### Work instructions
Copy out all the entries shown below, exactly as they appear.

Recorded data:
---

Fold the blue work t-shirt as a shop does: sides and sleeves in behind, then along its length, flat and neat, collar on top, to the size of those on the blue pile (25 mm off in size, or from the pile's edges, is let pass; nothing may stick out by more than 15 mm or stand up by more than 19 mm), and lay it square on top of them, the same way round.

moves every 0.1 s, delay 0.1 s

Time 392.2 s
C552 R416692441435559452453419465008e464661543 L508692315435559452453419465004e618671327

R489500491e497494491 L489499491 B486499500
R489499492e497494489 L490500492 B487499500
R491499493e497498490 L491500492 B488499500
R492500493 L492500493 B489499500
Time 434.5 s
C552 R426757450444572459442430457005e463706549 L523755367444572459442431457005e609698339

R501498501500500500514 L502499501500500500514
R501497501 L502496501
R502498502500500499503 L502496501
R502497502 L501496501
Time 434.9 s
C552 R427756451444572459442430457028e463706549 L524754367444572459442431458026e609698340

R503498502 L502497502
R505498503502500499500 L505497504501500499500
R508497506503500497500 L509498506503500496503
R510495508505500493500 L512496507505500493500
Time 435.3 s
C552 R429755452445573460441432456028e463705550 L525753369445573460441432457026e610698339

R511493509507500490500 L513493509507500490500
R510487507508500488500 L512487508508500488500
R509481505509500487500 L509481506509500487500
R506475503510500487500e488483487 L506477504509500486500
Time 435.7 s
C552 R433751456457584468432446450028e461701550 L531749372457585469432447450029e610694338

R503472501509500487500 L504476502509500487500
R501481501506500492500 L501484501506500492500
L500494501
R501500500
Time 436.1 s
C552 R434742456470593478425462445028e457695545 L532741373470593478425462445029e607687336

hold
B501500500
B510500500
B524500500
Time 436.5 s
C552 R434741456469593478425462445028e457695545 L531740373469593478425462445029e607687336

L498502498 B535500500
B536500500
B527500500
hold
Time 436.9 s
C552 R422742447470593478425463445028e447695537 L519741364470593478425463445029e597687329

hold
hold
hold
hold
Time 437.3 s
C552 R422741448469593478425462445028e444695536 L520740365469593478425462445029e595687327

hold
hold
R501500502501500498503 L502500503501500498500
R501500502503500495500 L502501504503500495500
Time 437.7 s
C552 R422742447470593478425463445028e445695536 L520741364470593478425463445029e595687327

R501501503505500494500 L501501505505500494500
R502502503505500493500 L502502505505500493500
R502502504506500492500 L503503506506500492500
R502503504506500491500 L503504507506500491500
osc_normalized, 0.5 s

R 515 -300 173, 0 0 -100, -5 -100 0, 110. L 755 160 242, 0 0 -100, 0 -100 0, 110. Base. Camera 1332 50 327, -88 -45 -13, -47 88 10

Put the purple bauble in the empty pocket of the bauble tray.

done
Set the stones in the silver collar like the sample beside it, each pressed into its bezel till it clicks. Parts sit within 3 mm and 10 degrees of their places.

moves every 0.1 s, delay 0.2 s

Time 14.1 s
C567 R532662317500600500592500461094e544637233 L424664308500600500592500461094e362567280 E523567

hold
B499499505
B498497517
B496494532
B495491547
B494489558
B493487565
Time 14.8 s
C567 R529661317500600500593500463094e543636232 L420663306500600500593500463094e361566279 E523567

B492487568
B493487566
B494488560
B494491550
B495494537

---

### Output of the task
Fold the blue work t-shirt as a shop does: sides and sleeves in behind, then along its length, flat and neat, collar on top, to the size of those on the blue pile (25 mm off in size, or from the pile's edges, is let pass; nothing may stick out by more than 15 mm or stand up by more than 19 mm), and lay it square on top of them, the same way round.

moves every 0.1 s, delay 0.1 s

Time 392.2 s
C552 R416692441435559452453419465008e464661543 L508692315435559452453419465004e618671327

R489500491e497494491 L489499491 B486499500
R489499492e497494489 L490500492 B487499500
R491499493e497498490 L491500492 B488499500
R492500493 L492500493 B489499500
Time 434.5 s
C552 R426757450444572459442430457005e463706549 L523755367444572459442431457005e609698339

R501498501500500500514 L502499501500500500514
R501497501 L502496501
R502498502500500499503 L502496501
R502497502 L501496501
Time 434.9 s
C552 R427756451444572459442430457028e463706549 L524754367444572459442431458026e609698340

R503498502 L502497502
R505498503502500499500 L505497504501500499500
R508497506503500497500 L509498506503500496503
R510495508505500493500 L512496507505500493500
Time 435.3 s
C552 R429755452445573460441432456028e463705550 L525753369445573460441432457026e610698339

R511493509507500490500 L513493509507500490500
R510487507508500488500 L512487508508500488500
R509481505509500487500 L509481506509500487500
R506475503510500487500e488483487 L506477504509500486500
Time 435.7 s
C552 R433751456457584468432446450028e461701550 L531749372457585469432447450029e610694338

R503472501509500487500 L504476502509500487500
R501481501506500492500 L501484501506500492500
L500494501
R501500500
Time 436.1 s
C552 R434742456470593478425462445028e457695545 L532741373470593478425462445029e607687336

hold
B501500500
B510500500
B524500500
Time 436.5 s
C552 R434741456469593478425462445028e457695545 L531740373469593478425462445029e607687336

L498502498 B535500500
B536500500
B527500500
hold
Time 436.9 s
C552 R422742447470593478425463445028e447695537 L519741364470593478425463445029e597687329

hold
hold
hold
hold
Time 437.3 s
C552 R422741448469593478425462445028e444695536 L520740365469593478425462445029e595687327

hold
hold
R501500502501500498503 L502500503501500498500
R501500502503500495500 L502501504503500495500
Time 437.7 s
C552 R422742447470593478425463445028e445695536 L520741364470593478425463445029e595687327

R501501503505500494500 L501501505505500494500
R502502503505500493500 L502502505505500493500
R502502504506500492500 L503503506506500492500
R502503504506500491500 L503504507506500491500
osc_normalized, 0.5 s

R 515 -300 173, 0 0 -100, -5 -100 0, 110. L 755 160 242, 0 0 -100, 0 -100 0, 110. Base. Camera 1332 50 327, -88 -45 -13, -47 88 10

Put the purple bauble in the empty pocket of the bauble tray.

done
Set the stones in the silver collar like the sample beside it, each pressed into its bezel till it clicks. Parts sit within 3 mm and 10 degrees of their places.

moves every 0.1 s, delay 0.2 s

Time 14.1 s
C567 R532662317500600500592500461094e544637233 L424664308500600500592500461094e362567280 E523567

hold
B499499505
B498497517
B496494532
B495491547
B494489558
B493487565
Time 14.8 s
C567 R529661317500600500593500463094e543636232 L420663306500600500593500463094e361566279 E523567

B492487568
B493487566
B494488560
B494491550
B495494537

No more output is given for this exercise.